Em 19 de agosto, depois de oferecer três outros terrenos para a transferência da companhia, a prefeitura ordenou a Guarda Civil Militar (GCM) a realizar uma reintegração de posse que, diante da resistência dos artistas, aumentou a polêmica em torno do assunto. “Eu estava lá quando a polícia entrou, foi violento e existia uma linha tênue que deixava claro que, se a gente avançasse, eles avançariam mais ainda”, relata Isabel.

A Prefeitura de São Paulo avisa que o canal de diálogo continua aberto para as negociações e recorreu da decisão judicial quanto ao prazo concedido para a desocupação.

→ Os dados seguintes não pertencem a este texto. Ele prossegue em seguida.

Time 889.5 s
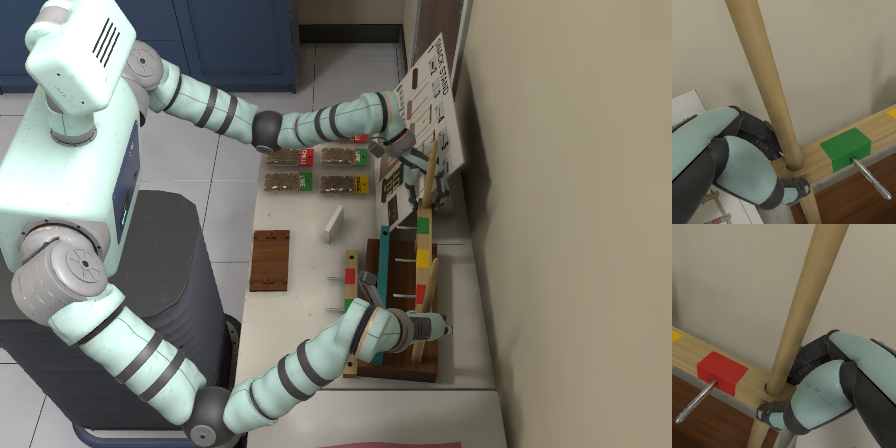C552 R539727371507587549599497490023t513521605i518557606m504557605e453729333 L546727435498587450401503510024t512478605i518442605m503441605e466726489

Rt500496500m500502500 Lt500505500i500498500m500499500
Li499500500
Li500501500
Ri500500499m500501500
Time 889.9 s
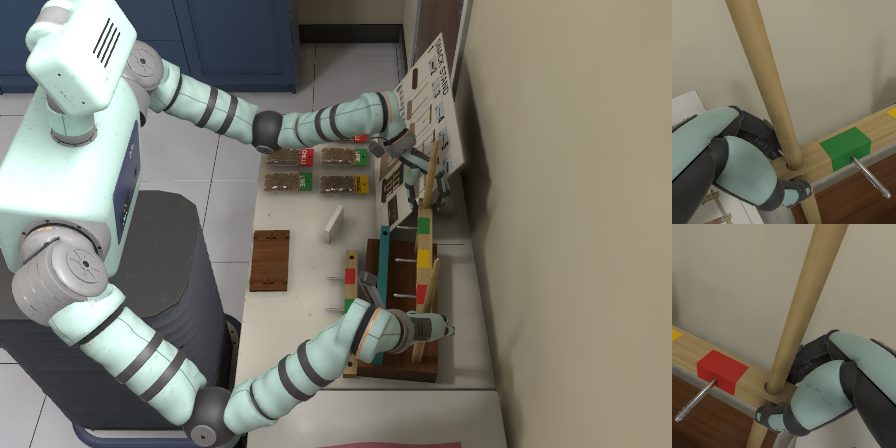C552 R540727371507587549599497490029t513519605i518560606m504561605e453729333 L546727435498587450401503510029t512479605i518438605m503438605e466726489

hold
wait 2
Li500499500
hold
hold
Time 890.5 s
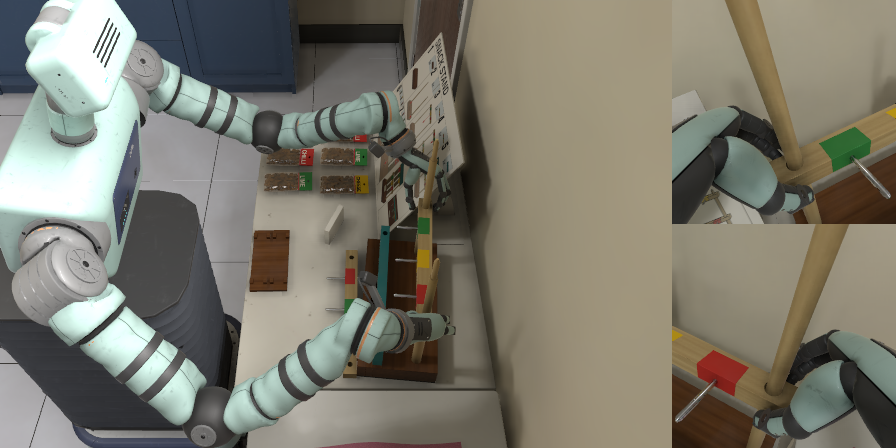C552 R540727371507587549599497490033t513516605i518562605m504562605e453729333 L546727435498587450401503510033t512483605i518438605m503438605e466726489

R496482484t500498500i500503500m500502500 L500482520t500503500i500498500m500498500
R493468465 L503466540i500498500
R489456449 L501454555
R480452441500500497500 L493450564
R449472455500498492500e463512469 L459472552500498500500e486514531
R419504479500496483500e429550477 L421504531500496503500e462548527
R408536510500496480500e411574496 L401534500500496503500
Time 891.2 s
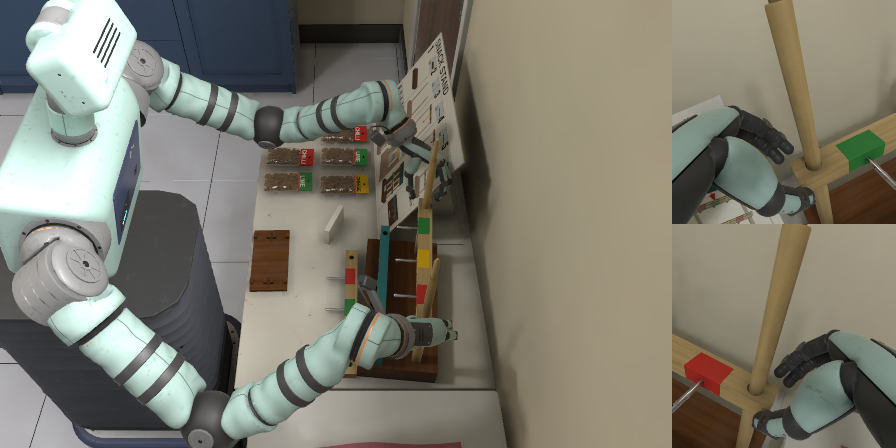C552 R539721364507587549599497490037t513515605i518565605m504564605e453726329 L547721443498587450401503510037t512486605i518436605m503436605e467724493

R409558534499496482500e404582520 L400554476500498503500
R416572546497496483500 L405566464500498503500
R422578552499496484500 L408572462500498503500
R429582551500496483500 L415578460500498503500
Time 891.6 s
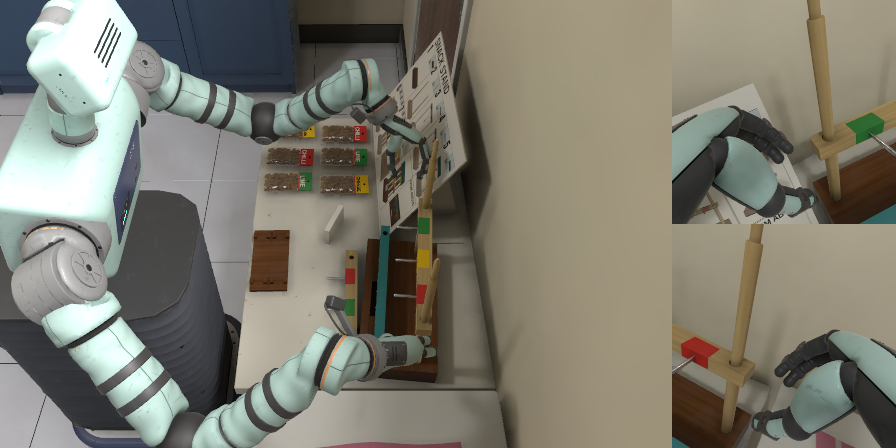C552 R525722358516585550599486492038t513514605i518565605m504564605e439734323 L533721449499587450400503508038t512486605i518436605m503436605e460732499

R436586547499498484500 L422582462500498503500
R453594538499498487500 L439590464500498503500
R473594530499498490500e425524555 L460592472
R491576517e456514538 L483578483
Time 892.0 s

O poder público ofereceu três terrenos para a regularização da sede – um na Rua Conselheiro Furtado, próximo à Praça da Sé, outro na Rua Helvétia, perto da alça do Minhocão, e um terceiro na Rua João Passalaqua, na Bela Vista, vizinho ao acesso à Radial Leste. Todos foram rejeitados pelo grupo porque, segundo os integrantes, são inviáveis na manutenção do conceito de teatro-praça com a sala de espetáculos se comunicando com a área externa.
O mesmo terreno da Helvétia voltou à pauta nas recentes conversas entre a Secretaria Municipal de Cultura e a Cia. Mungunzá e pode representar uma saída para o impasse. “São 2 mil metros quadrados de área livre, eles nos ofereceram mil metros e pleiteamos 1,4 mil metros quadrados, assim poderemos implantar o conceito de parque e plantar árvores”, declara Felipe. “Mas, independentemente desta solução, Elã deve ser a última temporada do Teatro de Contêiner Mungunzá como ele é e onde está hoje.”
Isabel lamenta o desgaste sofrido pela Mungunzá e, com a experiência de quem fez teatro na Europa, chama a atenção para a qualidade do trabalho dos colegas. “Eles são criativos, têm domínio técnico e lidam brilhantemente com a escassez de produção” elogia. “Se contassem com uma estrutura como aquelas que são comuns na Europa, estariam, sem dúvida, entre os grandes coletivos de teatro do mundo e representariam o Brasil em qualquer festival.”
Serviço
Elã
Sesc Pompeia – Teatro. Rua Clélia, 93
Quinta a sábado, 20h. Domingo, 18h. R$ 70. Haverá sessões na quarta (1º), às 20h, nas sextas (3 e 10), às 16h, e nos sábados (4 e 11).